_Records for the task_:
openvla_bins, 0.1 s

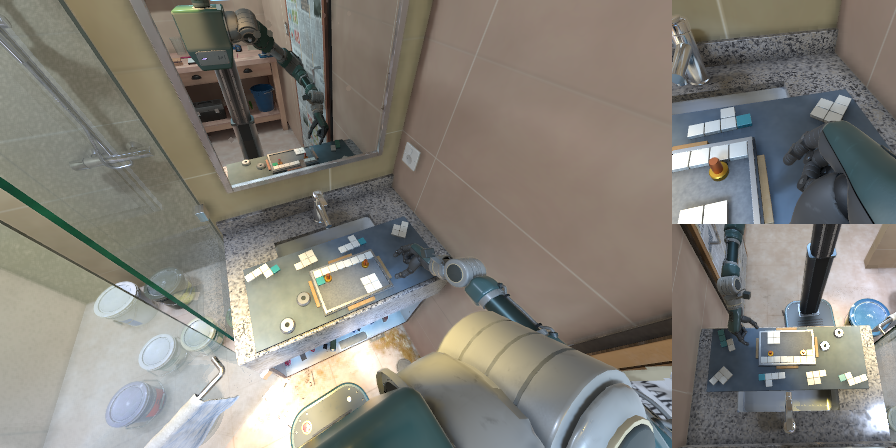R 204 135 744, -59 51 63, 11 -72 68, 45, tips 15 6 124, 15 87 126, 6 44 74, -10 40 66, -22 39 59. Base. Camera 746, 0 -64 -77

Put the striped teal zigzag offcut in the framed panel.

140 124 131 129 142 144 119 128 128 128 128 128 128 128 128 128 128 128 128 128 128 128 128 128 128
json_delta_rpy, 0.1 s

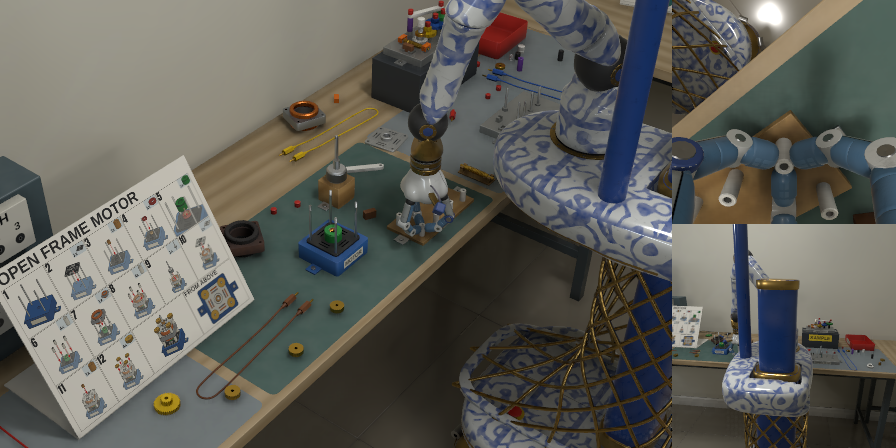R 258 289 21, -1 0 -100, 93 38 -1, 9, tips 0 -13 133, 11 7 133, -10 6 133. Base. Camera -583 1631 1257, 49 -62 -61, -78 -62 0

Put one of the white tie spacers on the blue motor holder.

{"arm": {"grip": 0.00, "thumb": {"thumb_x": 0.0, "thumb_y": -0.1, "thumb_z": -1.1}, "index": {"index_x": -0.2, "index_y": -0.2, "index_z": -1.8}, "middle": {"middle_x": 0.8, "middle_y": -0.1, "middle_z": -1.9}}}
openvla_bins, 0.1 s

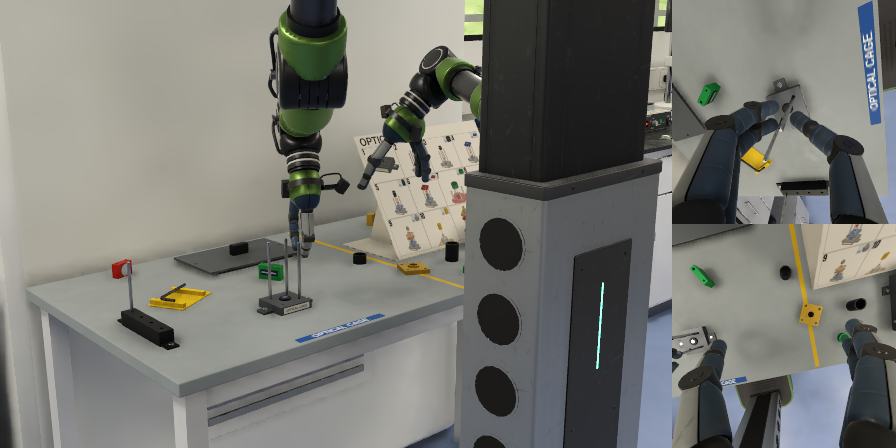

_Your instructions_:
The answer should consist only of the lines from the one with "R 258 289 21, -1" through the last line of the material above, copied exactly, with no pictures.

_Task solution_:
R 258 289 21, -1 0 -100, 93 38 -1, 9, tips 0 -13 133, 11 7 133, -10 6 133. Base. Camera -583 1631 1257, 49 -62 -61, -78 -62 0

Put one of the white tie spacers on the blue motor holder.

{"arm": {"grip": 0.00, "thumb": {"thumb_x": 0.0, "thumb_y": -0.1, "thumb_z": -1.1}, "index": {"index_x": -0.2, "index_y": -0.2, "index_z": -1.8}, "middle": {"middle_x": 0.8, "middle_y": -0.1, "middle_z": -1.9}}}
openvla_bins, 0.1 s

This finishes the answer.